Barroso lavas in the Colca area include predominantly andesitic and trachyandesitic flows covering an area of approximately 320 km2. In the case of the Barroso group, the emplacements are contiguous lavas that occur as transversal flows, as andesitic domes, and occasionally as rhyolitic domes. At the Chivay source, two vents dating to the Barroso formation occur at Cerro Ancachita and Cerro Hornillo, and at the highest peak in the Centro Huarancante formation named Nevado Huarancante, to the south. Transversal flows and crests emanating from these flows created adjacent peaks such as Cerro Saylluta and Cerro Llallahue. Lavas, silicic coulee flows, and viscous volcanic breccias flowed from these vents and traveled up to 15km, into the Block 3 study area to the east. Curiously, in the Cailloma quadrangle study, immediately north of Chivay, Barroso group volcanism in the Cailloma caldera was dated to the Pleistocene rather than the Pliocene epoch (Davila M. 1988). The important distinction is that recent dating of Cailloma caldera deposits (Noble, et al. 2003: 35) appear to pre-date the Barroso group flows that are responsible for tool-quality obsidian formation in the western Cordillera.

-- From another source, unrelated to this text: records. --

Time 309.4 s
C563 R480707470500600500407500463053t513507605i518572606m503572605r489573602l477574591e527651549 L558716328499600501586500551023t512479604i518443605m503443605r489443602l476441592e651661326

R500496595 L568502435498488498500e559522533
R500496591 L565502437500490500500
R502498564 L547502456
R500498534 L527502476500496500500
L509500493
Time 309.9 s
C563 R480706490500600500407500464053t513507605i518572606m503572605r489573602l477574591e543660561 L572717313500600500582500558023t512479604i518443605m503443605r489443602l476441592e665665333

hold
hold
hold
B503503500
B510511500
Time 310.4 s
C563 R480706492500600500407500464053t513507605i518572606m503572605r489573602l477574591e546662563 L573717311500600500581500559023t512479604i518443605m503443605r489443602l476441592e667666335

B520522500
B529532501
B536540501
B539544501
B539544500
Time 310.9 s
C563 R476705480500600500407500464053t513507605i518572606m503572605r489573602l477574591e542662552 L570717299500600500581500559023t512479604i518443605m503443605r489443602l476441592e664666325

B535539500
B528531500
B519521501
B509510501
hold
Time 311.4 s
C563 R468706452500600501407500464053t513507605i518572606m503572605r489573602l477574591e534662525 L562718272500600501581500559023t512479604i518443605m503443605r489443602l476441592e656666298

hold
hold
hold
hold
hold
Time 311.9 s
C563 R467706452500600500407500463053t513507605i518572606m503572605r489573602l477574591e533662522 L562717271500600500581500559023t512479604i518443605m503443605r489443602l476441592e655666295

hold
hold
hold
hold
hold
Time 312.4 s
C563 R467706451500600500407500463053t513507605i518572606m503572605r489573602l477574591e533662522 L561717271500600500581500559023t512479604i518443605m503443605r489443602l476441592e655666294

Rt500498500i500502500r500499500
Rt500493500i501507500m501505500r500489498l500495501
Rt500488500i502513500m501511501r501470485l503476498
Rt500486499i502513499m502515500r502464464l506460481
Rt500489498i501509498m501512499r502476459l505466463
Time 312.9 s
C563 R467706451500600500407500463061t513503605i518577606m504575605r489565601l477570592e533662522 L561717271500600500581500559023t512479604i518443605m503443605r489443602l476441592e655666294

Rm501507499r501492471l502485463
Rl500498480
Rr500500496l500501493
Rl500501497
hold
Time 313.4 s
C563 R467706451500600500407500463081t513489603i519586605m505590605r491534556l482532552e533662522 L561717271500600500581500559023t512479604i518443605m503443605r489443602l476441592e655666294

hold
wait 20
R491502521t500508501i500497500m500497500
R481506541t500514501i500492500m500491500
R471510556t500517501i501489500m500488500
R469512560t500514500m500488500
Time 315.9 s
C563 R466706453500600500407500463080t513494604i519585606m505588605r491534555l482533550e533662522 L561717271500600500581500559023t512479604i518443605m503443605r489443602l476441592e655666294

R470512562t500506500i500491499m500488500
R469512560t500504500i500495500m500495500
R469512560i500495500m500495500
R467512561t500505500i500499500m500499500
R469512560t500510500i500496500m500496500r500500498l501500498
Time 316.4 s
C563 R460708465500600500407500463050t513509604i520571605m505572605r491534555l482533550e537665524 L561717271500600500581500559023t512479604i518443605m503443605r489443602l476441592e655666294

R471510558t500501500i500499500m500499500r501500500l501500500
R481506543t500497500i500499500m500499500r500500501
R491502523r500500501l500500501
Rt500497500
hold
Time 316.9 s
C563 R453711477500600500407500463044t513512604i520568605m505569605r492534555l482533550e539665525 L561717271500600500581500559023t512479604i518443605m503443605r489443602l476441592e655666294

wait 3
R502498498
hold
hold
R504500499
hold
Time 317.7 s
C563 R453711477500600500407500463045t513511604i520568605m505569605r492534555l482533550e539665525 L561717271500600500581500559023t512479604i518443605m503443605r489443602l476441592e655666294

At the Chivay obsidian source, Barroso group flows are superimposed on Tacaza levels, and both groups have been eroded and incised by later fluvial and glacial erosion. It is proposed by Burger et al. (1998: 205) that obsidian occurs at the Chivay obsidian source where silica rich magma from Barroso eruptions cooled rapidly when the flows contacted the older Tacaza group deposits. The emplacement of Barroso group obsidian flows will be discussed in more detail below.
Figure 4-19. Detail of Chivay source, Maymeja area with INGEMMET geological map units shown on ASTER scene from Sept 2000. Contact between TTa and TBa on the west appears offset and likely conforms to the horseshoe shaped valley. Yellow arrow shows direction of glacial striations.The Maymeja area is a depression surrounded by transversal flows and domes that appear to have been heavily glaciated in the Pleistocene epoch. The Maymeja depression contains certain features that resemble those of a volcanic caldera resulting from eruption-induced subsidence and collapse. However, further consultation with volcanologists indicates that the Maymeja depression is likely nota caldera. The characteristics that do suggest that Maymeja is a caldera include: a circular, steep-walled perimeter, occasional ignimbritic deposits, the Anchachita and Hornillo vents located along the margins, and remnant vent-like features in the center of the Maymeja area (Fisher and Schmincke 1984: 360;Karátson, et al. 1999;Szakács and Ort 2001). However, the small size (2 km diameter), an irregular southern and breached western margin, and overall paucity of ignimbritic materials in the region suggest, rather, that the margins of this area were defined by highly viscous rhyolitic lava flows from Ancachita and Hornillo that were subsequently eroded into the circular form of a cirque, particularly on the south-facing (heavily glaciated) slopes, as a result of abundant Pleistocene glaciation. An example of a large Pliocene caldera is the Cailloma caldera that dominates the Cailloma quadrangle immediately to the northwest of the Chivay area (Davila M. 1988). Rather, the Maymeja area can be more generally described as a volcanic depression that underwent significant glaciation during periods subsequent its Pliocene formation.